Who we are and why we do what we do.   (Please scroll down for 'Family Newsletter' and 'Credentials'.)

Maggie, David and the Dogs


Magdalene (Maggie) Andres is a small town girl from Rosthern, Saskatchewan – just north of Saskatoon. I, David (Neufeld), am a farm boy from this area. We’re both from Mennonite church families and so I suppose it isn’t so unlikely that we would meet attending the University of Waterloo in Ontario where we were both associated with the Mennonite supported Conrad Grebel College. We had a bit of an unconventional courting and wedding and then took off to work for Mennonite Central Committee for 10 years in South Africa, Lesotho and Saskatoon before settling onto our homestead in the Turtle Mountains. All four children were born while we were with MCC.

Kholiswa (Kholi) was born under a lightning filled sky in ’84 at the Umtata, South Africa hospital with mauve flowered Jacaranda trees up and down the street. Ezra (Ez) was born three weeks overdue during house renovations in ‘87 in my parent’s home a few kilometers from here. Teyana (T) came to us in ‘89 in our tiny cement brick home in Maseru, Lesotho while her grandmother (Anne) was visiting and making fresh bread and borsht. Jonah (Joey) completed the family in ’90 at our home/MCC guesthouse in Maseru with an excited group of family, friends and neighbours waiting on the sidelines.
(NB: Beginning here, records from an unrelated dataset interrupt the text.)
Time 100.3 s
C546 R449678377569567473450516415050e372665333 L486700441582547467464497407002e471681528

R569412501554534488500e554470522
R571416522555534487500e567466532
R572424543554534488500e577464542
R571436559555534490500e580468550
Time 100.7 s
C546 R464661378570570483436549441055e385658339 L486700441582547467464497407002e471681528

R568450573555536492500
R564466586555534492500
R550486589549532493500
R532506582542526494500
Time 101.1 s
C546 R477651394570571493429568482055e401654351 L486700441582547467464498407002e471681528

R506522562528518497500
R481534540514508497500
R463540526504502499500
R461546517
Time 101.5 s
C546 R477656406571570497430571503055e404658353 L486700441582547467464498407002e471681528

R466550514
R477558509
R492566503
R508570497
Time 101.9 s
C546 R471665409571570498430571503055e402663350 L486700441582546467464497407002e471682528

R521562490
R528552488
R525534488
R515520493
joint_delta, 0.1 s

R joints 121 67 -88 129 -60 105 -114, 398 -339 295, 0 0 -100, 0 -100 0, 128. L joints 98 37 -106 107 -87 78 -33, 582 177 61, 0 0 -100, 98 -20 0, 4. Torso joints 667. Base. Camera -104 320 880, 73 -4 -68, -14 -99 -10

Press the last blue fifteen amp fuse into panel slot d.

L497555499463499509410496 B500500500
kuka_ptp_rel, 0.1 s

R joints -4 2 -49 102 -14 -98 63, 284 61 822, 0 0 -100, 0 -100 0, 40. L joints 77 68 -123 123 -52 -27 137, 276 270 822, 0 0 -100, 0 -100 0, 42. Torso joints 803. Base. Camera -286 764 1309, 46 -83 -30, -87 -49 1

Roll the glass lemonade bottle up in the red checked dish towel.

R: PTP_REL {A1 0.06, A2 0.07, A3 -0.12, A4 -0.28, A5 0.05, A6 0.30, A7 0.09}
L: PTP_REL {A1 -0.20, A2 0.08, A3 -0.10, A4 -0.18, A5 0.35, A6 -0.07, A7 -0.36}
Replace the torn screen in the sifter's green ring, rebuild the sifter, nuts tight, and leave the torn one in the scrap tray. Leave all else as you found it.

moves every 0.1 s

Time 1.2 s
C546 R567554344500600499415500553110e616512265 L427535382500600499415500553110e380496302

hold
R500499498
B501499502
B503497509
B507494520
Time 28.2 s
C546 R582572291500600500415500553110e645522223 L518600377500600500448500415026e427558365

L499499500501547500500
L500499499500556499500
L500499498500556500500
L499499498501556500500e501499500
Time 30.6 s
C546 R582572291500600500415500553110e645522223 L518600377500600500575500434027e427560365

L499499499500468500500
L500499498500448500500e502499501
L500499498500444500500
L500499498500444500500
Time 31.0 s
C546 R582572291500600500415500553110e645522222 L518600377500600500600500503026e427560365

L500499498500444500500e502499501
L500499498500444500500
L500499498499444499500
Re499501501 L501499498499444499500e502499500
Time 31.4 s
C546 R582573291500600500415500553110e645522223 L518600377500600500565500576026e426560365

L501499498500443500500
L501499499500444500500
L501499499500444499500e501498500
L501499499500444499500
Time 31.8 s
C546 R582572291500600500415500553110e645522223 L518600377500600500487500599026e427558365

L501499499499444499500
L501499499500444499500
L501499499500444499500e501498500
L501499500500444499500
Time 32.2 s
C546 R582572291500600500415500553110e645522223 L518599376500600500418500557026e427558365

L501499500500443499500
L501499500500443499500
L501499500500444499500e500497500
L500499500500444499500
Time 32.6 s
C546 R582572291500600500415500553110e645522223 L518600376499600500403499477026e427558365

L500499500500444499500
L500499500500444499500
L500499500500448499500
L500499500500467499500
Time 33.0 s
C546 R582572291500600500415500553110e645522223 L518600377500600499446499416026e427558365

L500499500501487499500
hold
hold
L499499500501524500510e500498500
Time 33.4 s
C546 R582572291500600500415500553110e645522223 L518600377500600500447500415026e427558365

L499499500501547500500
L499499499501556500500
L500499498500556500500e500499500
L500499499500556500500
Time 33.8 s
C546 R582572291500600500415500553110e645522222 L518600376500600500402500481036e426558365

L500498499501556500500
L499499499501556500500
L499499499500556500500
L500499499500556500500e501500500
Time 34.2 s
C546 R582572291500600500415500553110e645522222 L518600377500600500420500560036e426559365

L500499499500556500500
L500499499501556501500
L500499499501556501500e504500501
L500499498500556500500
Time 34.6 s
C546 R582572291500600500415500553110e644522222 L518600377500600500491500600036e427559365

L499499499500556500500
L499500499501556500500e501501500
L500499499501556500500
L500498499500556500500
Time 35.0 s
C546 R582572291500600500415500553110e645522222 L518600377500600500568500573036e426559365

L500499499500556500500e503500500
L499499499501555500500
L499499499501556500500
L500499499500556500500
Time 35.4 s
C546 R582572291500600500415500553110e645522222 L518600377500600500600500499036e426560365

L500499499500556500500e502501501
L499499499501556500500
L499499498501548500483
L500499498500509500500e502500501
Magdalene and I rented, then bought and rebuilt the Greenhouse in Boissevain a couple years after moving to this community in the early ‘90s. While Maggie took on jobs in the school system to keep food on the table, I managed the Room To Grow business, built up our capacity to make more of our living from our home and managed much of the home-front activity. Maggie grew frustrated with her teacher’s support position and decided to go back to University in ’98 to complete a teaching degree. Since then she’s had a series of short term contracts all over the school division and is presently the senior resource teacher in the Boissevain school. I had the opportunity to sell the greenhouse in town (twice actually) and very happily moved our business home – where I began specializing in herb production – especially medicinal herb bedding plants for markets in Winnipeg. Together with curious friends from near and far we built the Straw bale Guesthouse from ’96 to ’01 – as we had time and finances to do so.
 

Partly because we lived for 8 years in poorer regions of Southern Africa and partly because we like to stay connected to the environment around us, we try to keep our physical and income needs modest. Our house/home is a recycled 1901 Baptist church we moved from Boissevain. It was meant to be a temporary home but we’ve added to it and renovated it to the point where we are perfectly happy in it for the long term, nestled as it is in the woods.We lived for six years off of the power grid – generating all of our own electricity from solar panels and a wind generator. When we built the Straw house we realized that visitors were going to have a hard time managing their lifestyles on an unpredictable power source.
Family House
We didn’t want to badger people about their lights so we brought Hydro in for the Guesthouse alone. A storm took down the top of our wind generator tower and we couldn’t afford to repair it at the time, so we strung a ‘temporary’ line to our home. The consistent power has been seductive and we haven’t yet made the move to repair and rebuild our home power system. Some day soon. Our dream is to install a home power system in the Straw house that visitors can learn to manage and yet have the grid to fall back on if need be.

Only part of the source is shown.